Supports: Provides the independent, multi-vendor benchmark that the MDX cites. Confirms Azure AI Prompt Shield at ~89% and shows the comparative landscape (Lakera 95.22%, AWS 89.24%, Google Model Armor 70.07%). Demonstrates that no managed classifier is a silver bullet.
Does not prove: The benchmark tests classifier-based detection; it does not cover the tagged-segmentation or re-encoding sub-techniques of this control, which operate at a different layer and are not measurable on PINT.
NIST AI 600-1 — Generative AI Profile (NIST AI RMF)
§2.9 Information Security — description of prompt injection risk
"Prompt injection involves modifying what input is provided to a GAI system so that it behaves in unintended ways. In direct prompt injections, attackers might craft malicious prompts and input them directly to a GAI system, with a variety of downstream negative consequences to interconnected systems. Indirect prompt injection attacks occur when adversaries remotely (i.e., without a direct interface) exploit LLM-integrated applications by injecting prompts into data likely to be retrieved."

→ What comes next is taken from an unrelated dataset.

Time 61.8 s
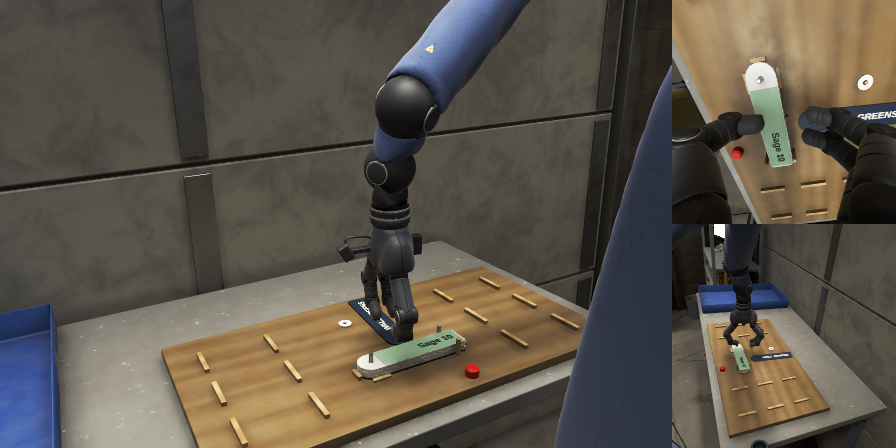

Supports: Authoritative NIST framing of both direct and indirect prompt injection as a GAI information-security risk. Grounds this control in the NIST AI RMF risk taxonomy.
Does not prove: NIST AI 600-1 names prompt injection as a risk but does not prescribe input sanitisation as a specific countermeasure in a numbered measure action. MS-2.7-007 mandates red-teaming against "prompt injection" attacks but does not name content filtering or tagged segmentation as the mitigating technique.